По возвращении из Брюсселя, Шакал еще три дня обдумывал последние детали своего предстоящего визита во Францию.

Имея в кармане водительские права на имя Александра Квентина Даггана, он отправился в Фанум Хаус, штаб-квартиру Автомобильной Ассоциации и приобрел международные водительские права на то же имя.

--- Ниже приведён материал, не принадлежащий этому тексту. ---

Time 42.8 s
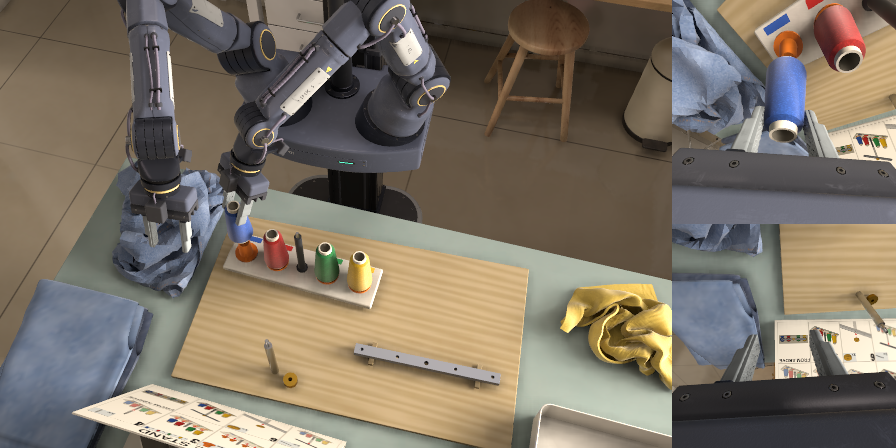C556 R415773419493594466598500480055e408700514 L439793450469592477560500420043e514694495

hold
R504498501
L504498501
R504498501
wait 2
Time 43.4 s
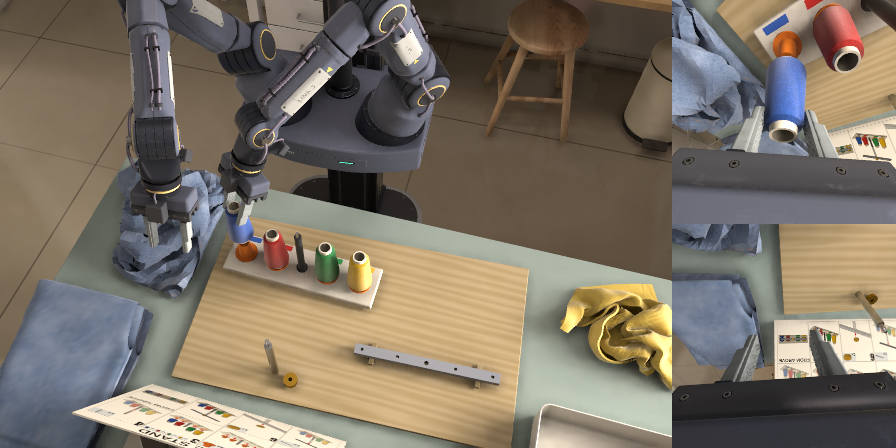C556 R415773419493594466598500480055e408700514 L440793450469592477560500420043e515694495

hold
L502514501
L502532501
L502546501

В комиссионном магазине, специализирующемся на товарах для путешествий, он купил несколько кожаных чемоданов. В один из них он сложил одежду, которая в случае необходимости превратит его в пастора Пер Йенсена из Копенгагена. Он спорол этикетки с трех датских рубашек, купленных в Копенгагене, и пришил их на пасторскую одежду. Воротник наподобие собачьего ошейника и пасторскую манишку он купил в Лондоне, сняв с них английские этикетки. Эти вещи он уложил вместе с туфлями, носками, нижним бельем и темно-серым легким костюмом, который мог бы носить пастор Йенсен. В тот же чемодан вошли вещи американского студента Марти Шульберга: легкие туфли, носки, светлые брюки, теплые рубашки и нейлоновая куртка.

Подрезав с краю подкладку чемодана, он вставил между двумя слоями кожи, образующими жесткие стенки, паспорта двух пассажиров, одним из которых, возможно, он пожелает стать. Сверху легла датская книга по французским соборам, две пары очков, одна для пастора, другая для студента, два разных набора цветных контактных линз, тщательно завернутых в салфетку, и специальные препараты для окраски волос.

Во второй чемодан вошли: туфли, носки, рубашка и брюки французского производства, купленные им на парижском блошином рынке. Там же разместились короткое пальто и черный берет. В подкладку этого чемодана он засунул фальшивые документы на имя Андре Мартена. Этот чемодан был частично пуст, поскольку сюда же Шакал планировал уложить набор стальных трубок, содержащих в себе полный снайперский комплект.